Fast forward to 2008, and Israel made Arafat’s successor Abbas a still-more generous offer – some 95 percent of the West Bank, with swaps of land in Israel bringing the exchange to exactly 100 percent — and a fund set up for Palestinian refugees and their descendants. Abbas too walked away. Ehud Olmert, Israel’s premier at the time, lamented last year that he is “still waiting for a phone call” from the Palestinian leader.

Meanwhile, Hamas – a designated terror group by the United States, Canada and the European Union that rejects Israel’s legitimacy in any form – controls the Gaza Strip, one of the Palestinians’ two hoped-for territories for a future state. The UN’s “Year of Solidarity” blithely elides over its intended method for bringing about reconciliation between the PA – which controls Palestinian areas in the West Bank – and Hamas, let alone how it will reconcile the latter to Israel’s existence.

For decades, undemocratic regimes have exploited the democracy of the UN General Assembly (where Norway and North Korea wield identical voting power) to deflect attention from their own abuses. On no subject is this more apparent than Israel: In November a UNGA interpreter was caught on a hot mic observing that its nine anti-Israel resolutions in a single day – and none on any other country — were “a bit much.”

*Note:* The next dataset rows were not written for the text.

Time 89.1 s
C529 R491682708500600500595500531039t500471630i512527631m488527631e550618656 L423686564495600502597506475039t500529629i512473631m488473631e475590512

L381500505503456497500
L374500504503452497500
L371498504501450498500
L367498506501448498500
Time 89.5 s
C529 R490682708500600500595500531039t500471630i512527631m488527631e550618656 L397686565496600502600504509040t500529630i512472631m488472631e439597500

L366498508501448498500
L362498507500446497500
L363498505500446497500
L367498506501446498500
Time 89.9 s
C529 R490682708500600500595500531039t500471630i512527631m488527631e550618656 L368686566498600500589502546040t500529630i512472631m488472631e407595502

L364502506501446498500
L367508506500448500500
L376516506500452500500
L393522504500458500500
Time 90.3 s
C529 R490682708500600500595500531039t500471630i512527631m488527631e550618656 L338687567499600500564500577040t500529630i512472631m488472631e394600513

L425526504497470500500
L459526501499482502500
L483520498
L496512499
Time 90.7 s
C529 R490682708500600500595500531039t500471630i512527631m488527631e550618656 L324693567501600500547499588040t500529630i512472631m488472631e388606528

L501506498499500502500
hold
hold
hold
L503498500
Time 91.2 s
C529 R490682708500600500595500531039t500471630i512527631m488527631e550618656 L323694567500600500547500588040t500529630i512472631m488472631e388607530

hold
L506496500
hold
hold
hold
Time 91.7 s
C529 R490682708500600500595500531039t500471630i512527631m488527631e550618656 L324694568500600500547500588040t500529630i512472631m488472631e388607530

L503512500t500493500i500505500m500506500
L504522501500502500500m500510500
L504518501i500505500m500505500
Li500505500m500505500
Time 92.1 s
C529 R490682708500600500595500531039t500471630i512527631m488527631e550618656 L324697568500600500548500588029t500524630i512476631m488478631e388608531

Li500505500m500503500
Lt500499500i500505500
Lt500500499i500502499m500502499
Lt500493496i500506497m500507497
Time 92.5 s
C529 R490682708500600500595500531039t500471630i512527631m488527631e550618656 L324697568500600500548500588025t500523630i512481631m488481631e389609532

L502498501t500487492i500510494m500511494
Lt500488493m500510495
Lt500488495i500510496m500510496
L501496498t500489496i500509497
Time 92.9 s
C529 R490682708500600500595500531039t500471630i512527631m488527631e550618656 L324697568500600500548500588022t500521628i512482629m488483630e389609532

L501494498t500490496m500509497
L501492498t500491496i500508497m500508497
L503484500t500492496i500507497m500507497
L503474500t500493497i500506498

Israel is the only country to have a dedicated agenda item at every session of the UNGA’s Human Rights Council, which has included Muammar Gaddafi’s Libya among its members and played host to leaders of Hamas. The council’s special rapporteur on the Palestinians is a 9/11 Truther who has blamed the Boston Marathon bombings on America’s “global domination project” and “Tel Aviv.”

The very first words of the UN charter list its primary purpose as “To maintain international peace and security.” If the global body were acting in the true spirit of its founding, it could have declared 2014 the “Year of Middle East peace.” Instead, it has once again given the Palestinians an excuse to avoid the hard work of genuine peacemaking.

Oren Kessler is a Middle East research fellow at the Henry Jackson Society, a London-based think tank.